Land cover changes (LCCs) due to urbanization cause urban heat islands (UHIs), significantly affecting land surface temperature (LST) through spatiotemporal changes in compositions, parameters, and patterns. Land cover and LST have been studied in various cities; however, indicative research into heterogeneous LCC’s impact on LST in less-developed cities remains incomplete. This study analyzed new Landsat images of Zhanjiang, taken from 2004 to 2022, to determine the impact of three LCC indicators (compositions, parameters, and patterns) on LSTs. The urban thermal field variance index (UTFVI) was used to describe the distribution and variation in LST. We also quantified the cooling or warming benefits of various LCCs. The results indicate that the average temperature in the land urban heat island (SUHI) area rose to 30.6 °C. The average temperature of the SUHI was 3.32 °C higher than that of the non-SUHI area, showing the characteristic of shifting to counties and multi-core development.
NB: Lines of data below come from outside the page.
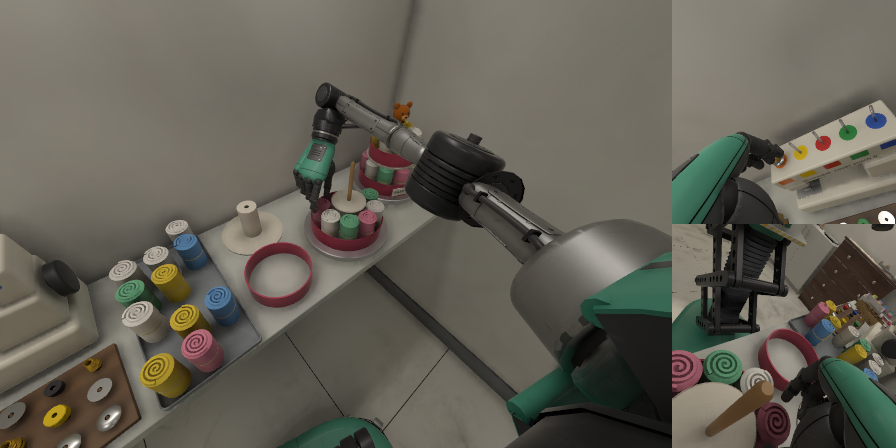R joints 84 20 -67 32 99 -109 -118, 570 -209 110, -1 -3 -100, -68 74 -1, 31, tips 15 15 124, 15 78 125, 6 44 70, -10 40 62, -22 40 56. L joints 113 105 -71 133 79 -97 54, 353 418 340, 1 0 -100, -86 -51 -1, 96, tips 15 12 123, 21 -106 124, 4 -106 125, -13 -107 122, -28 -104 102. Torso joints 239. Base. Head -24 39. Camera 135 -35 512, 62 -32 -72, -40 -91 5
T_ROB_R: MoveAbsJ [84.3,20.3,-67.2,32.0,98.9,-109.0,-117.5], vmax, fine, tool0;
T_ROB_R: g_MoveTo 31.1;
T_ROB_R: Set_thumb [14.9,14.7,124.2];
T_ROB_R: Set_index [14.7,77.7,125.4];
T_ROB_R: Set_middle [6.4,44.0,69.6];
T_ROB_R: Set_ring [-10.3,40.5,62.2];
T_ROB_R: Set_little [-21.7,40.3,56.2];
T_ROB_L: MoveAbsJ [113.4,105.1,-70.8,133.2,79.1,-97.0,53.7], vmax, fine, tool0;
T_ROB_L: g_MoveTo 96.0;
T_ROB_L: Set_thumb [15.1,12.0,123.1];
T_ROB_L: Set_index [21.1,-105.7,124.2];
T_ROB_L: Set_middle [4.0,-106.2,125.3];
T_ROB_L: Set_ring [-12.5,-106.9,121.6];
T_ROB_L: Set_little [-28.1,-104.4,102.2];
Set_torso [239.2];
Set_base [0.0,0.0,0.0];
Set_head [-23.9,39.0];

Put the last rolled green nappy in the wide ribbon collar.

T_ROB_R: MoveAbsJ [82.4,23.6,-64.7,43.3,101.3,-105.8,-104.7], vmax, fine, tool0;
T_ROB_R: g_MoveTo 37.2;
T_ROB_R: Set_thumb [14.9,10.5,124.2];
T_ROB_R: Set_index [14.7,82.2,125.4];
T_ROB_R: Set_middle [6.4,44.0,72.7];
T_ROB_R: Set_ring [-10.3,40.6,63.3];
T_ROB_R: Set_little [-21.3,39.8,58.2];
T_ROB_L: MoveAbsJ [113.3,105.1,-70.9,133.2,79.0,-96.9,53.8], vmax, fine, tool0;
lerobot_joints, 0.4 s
The LST increases by 0.37–0.67 °C with an increase of 0.1 in the normalized difference building index (NDBI), which is greater than the cooling benefit of the normalized difference of vegetation index (NDVI). The impact of landscape pattern indices on impervious surfaces and water is higher than that on vegetation and cropland, with a rising influence on impervious surfaces and a decreasing impact on water. The predominant cooling patches are vegetation and water, while large areas of impervious surface and cropland aggravate UHIs for industrial and agricultural activities. These findings are intended to guide future urban layouts and planning in less-developed cities, with thermal climate mitigation as a guiding principle.